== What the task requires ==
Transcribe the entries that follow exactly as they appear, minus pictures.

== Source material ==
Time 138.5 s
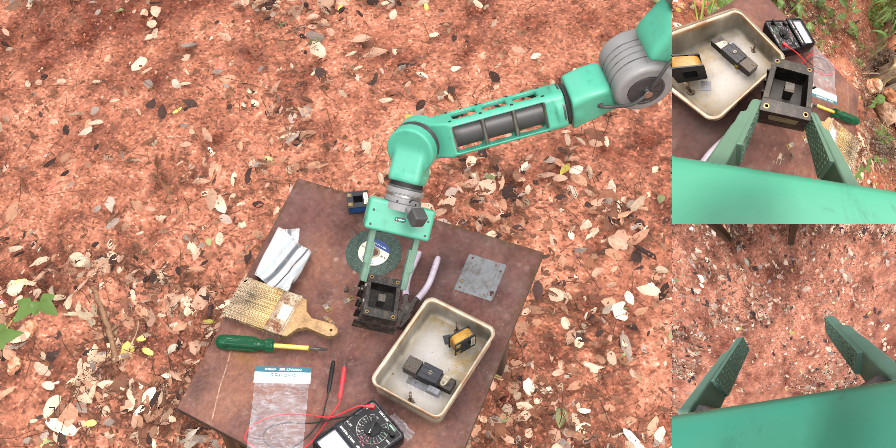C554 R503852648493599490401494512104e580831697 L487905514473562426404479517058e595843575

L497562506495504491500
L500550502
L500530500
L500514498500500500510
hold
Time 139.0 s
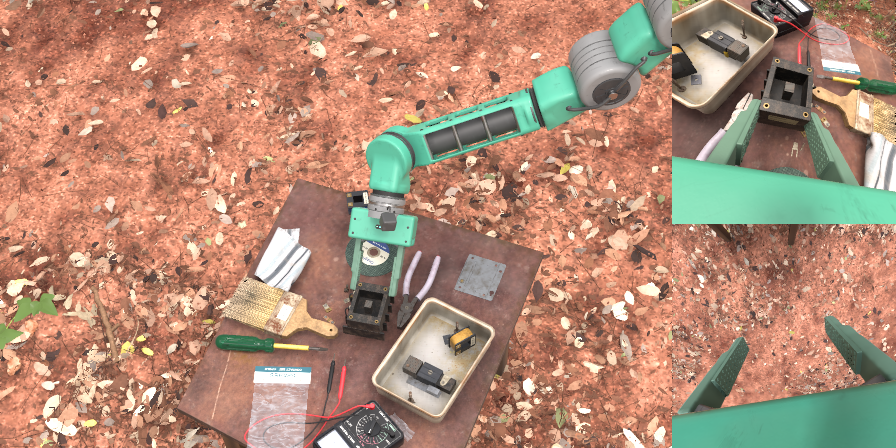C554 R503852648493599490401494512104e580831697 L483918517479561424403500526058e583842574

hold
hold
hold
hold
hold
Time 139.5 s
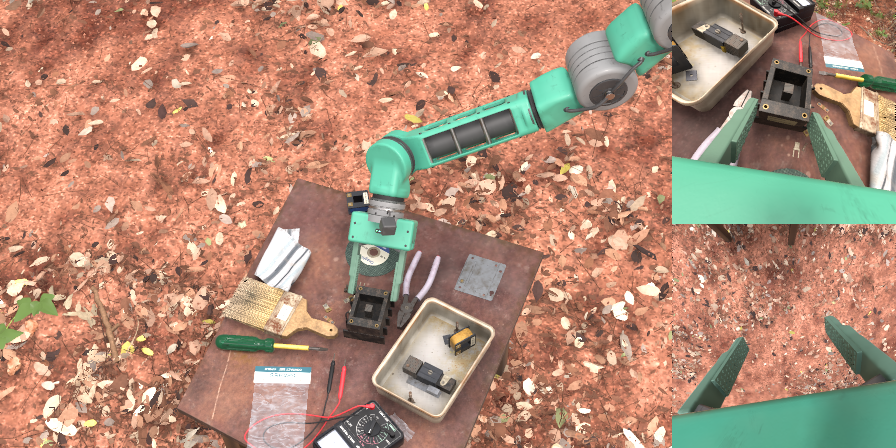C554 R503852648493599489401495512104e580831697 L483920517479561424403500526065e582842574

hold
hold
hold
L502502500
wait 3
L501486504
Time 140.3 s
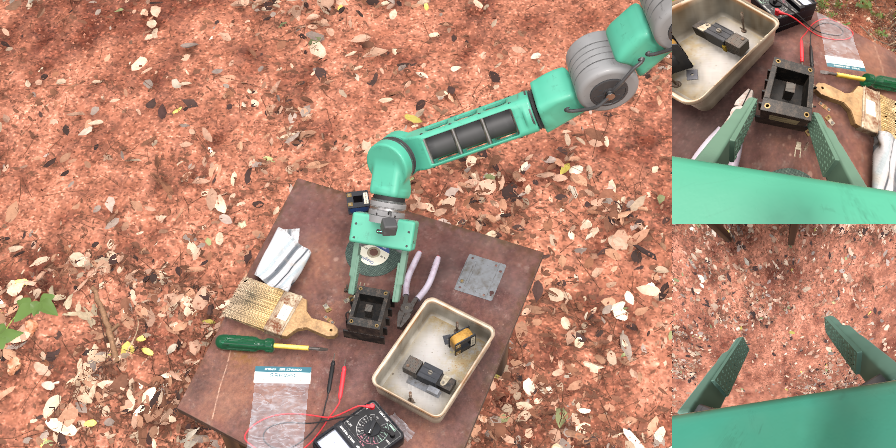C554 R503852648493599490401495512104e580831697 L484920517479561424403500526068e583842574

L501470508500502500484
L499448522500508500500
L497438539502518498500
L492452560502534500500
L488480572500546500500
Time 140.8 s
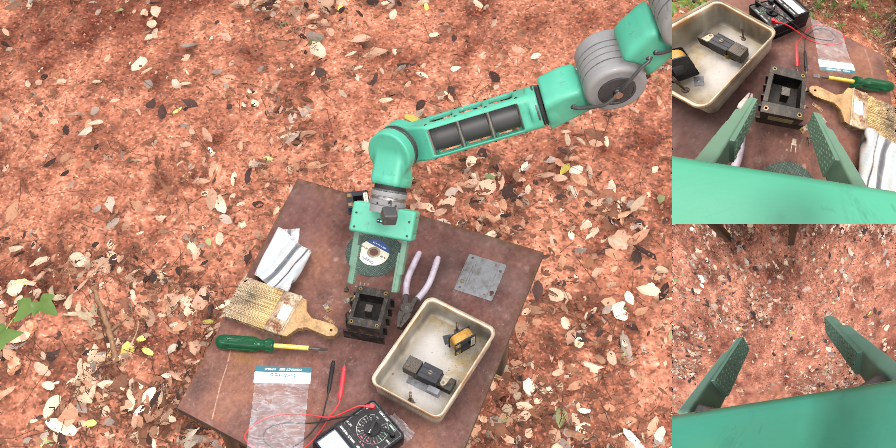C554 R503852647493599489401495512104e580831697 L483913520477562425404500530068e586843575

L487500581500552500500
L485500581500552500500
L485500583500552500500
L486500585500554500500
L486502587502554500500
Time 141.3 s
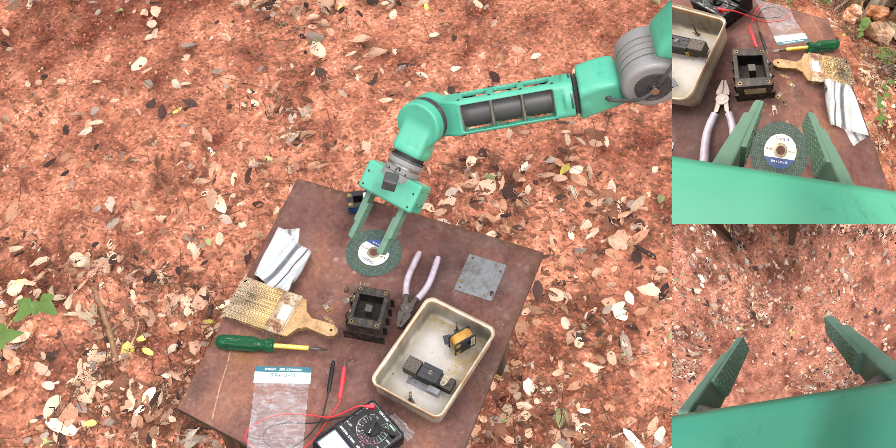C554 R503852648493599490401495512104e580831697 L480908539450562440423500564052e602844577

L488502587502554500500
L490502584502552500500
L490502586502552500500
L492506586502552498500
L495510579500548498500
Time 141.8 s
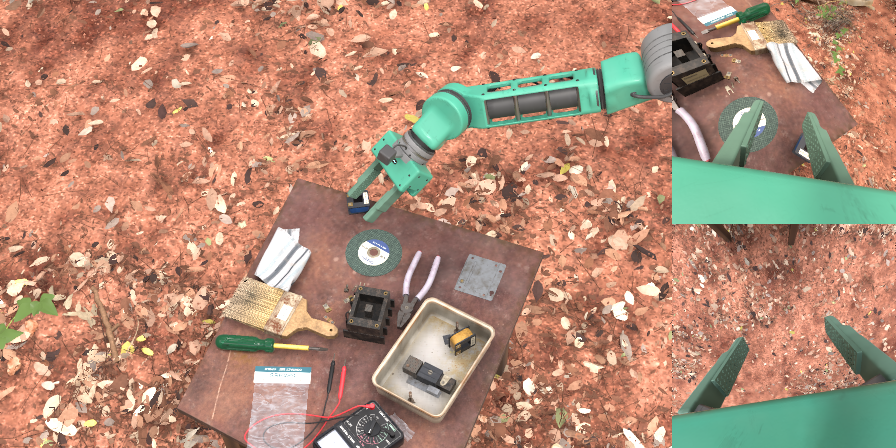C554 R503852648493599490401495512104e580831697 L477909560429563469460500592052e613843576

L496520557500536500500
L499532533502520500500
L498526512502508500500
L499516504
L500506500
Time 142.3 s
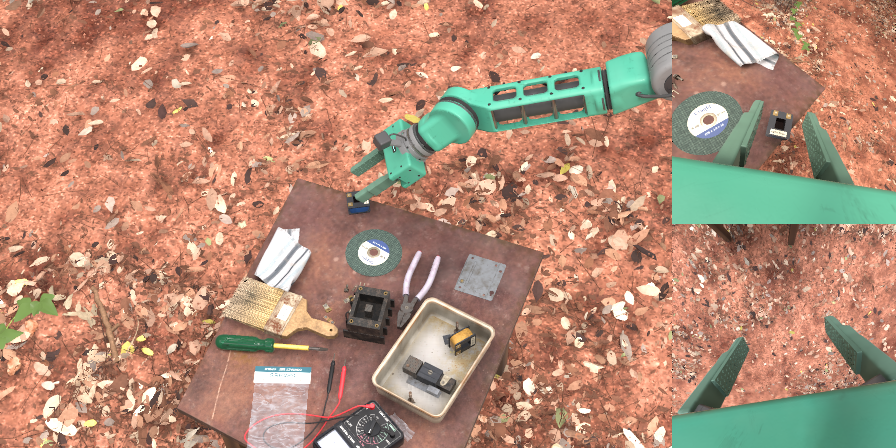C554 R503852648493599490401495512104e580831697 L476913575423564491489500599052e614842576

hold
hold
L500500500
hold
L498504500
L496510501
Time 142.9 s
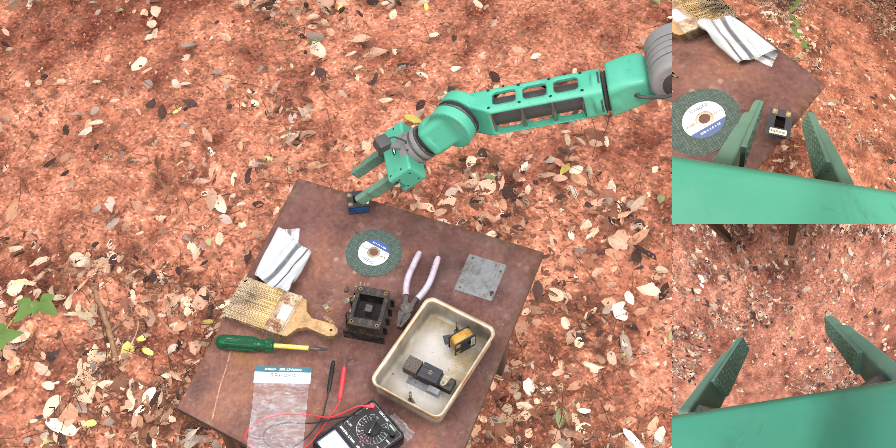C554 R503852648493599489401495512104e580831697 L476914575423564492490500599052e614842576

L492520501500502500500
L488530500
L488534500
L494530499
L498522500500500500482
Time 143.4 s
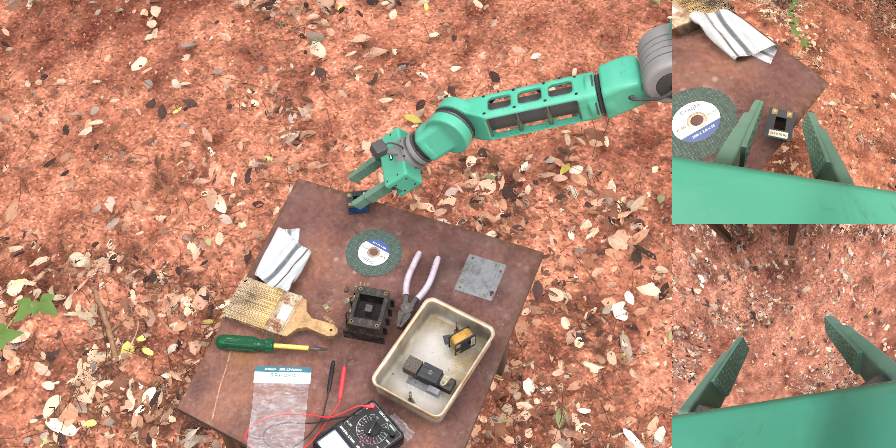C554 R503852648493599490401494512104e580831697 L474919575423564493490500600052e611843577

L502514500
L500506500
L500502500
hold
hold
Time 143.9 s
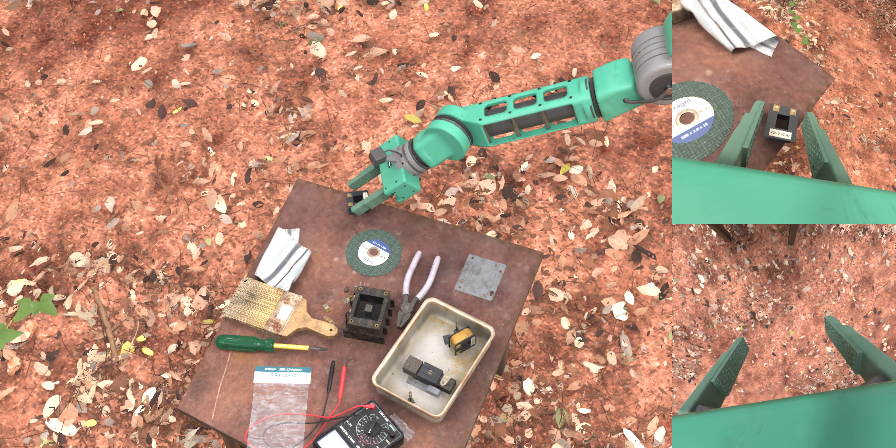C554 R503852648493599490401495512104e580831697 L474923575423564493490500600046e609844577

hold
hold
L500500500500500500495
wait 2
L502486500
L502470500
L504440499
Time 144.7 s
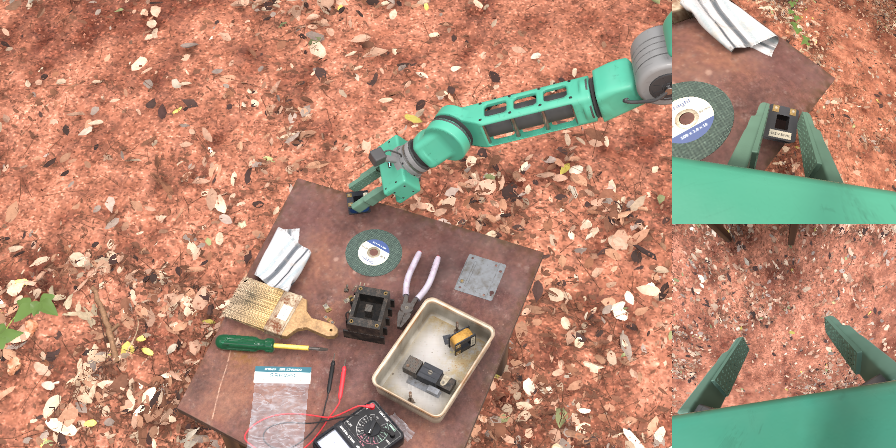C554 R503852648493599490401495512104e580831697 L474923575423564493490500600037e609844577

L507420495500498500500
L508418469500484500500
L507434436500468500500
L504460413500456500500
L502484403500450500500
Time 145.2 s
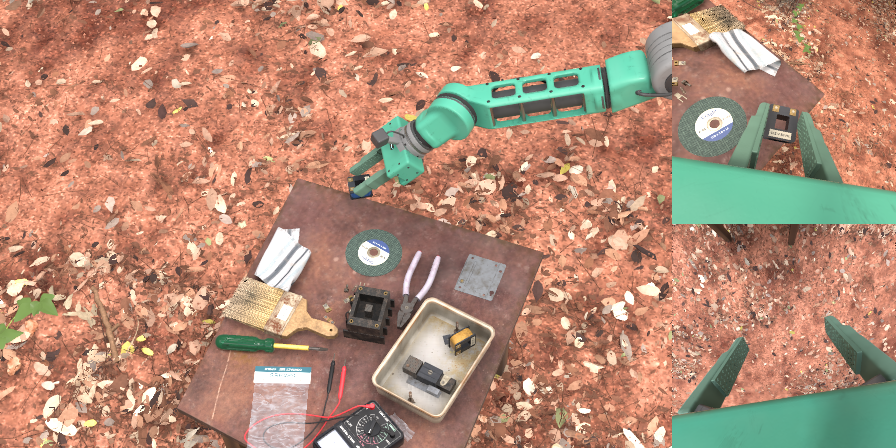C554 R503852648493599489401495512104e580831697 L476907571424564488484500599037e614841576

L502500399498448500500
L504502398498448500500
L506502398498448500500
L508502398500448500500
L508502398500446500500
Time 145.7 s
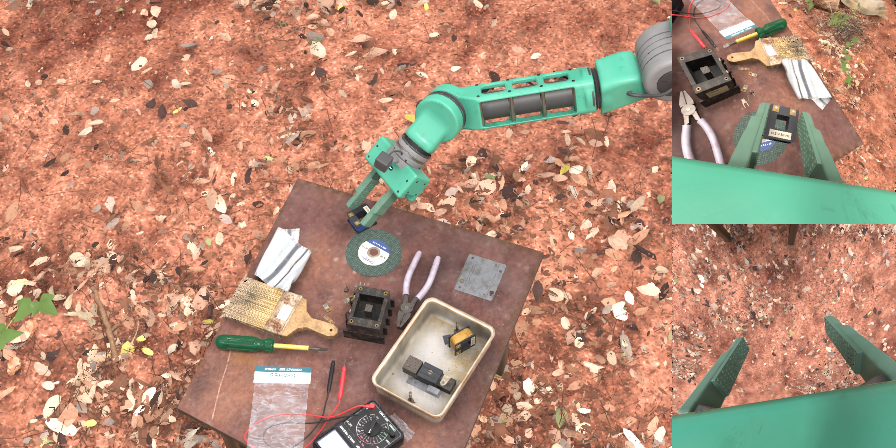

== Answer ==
Time 138.5 s
C554 R503852648493599490401494512104e580831697 L487905514473562426404479517058e595843575

L497562506495504491500
L500550502
L500530500
L500514498500500500510
hold
Time 139.0 s
C554 R503852648493599490401494512104e580831697 L483918517479561424403500526058e583842574

hold
hold
hold
hold
hold
Time 139.5 s
C554 R503852648493599489401495512104e580831697 L483920517479561424403500526065e582842574

hold
hold
hold
L502502500
wait 3
L501486504
Time 140.3 s
C554 R503852648493599490401495512104e580831697 L484920517479561424403500526068e583842574

L501470508500502500484
L499448522500508500500
L497438539502518498500
L492452560502534500500
L488480572500546500500
Time 140.8 s
C554 R503852647493599489401495512104e580831697 L483913520477562425404500530068e586843575

L487500581500552500500
L485500581500552500500
L485500583500552500500
L486500585500554500500
L486502587502554500500
Time 141.3 s
C554 R503852648493599490401495512104e580831697 L480908539450562440423500564052e602844577

L488502587502554500500
L490502584502552500500
L490502586502552500500
L492506586502552498500
L495510579500548498500
Time 141.8 s
C554 R503852648493599490401495512104e580831697 L477909560429563469460500592052e613843576

L496520557500536500500
L499532533502520500500
L498526512502508500500
L499516504
L500506500
Time 142.3 s
C554 R503852648493599490401495512104e580831697 L476913575423564491489500599052e614842576

hold
hold
L500500500
hold
L498504500
L496510501
Time 142.9 s
C554 R503852648493599489401495512104e580831697 L476914575423564492490500599052e614842576

L492520501500502500500
L488530500
L488534500
L494530499
L498522500500500500482
Time 143.4 s
C554 R503852648493599490401494512104e580831697 L474919575423564493490500600052e611843577

L502514500
L500506500
L500502500
hold
hold
Time 143.9 s
C554 R503852648493599490401495512104e580831697 L474923575423564493490500600046e609844577

hold
hold
L500500500500500500495
wait 2
L502486500
L502470500
L504440499
Time 144.7 s
C554 R503852648493599490401495512104e580831697 L474923575423564493490500600037e609844577

L507420495500498500500
L508418469500484500500
L507434436500468500500
L504460413500456500500
L502484403500450500500
Time 145.2 s
C554 R503852648493599489401495512104e580831697 L476907571424564488484500599037e614841576

L502500399498448500500
L504502398498448500500
L506502398498448500500
L508502398500448500500
L508502398500446500500
Time 145.7 s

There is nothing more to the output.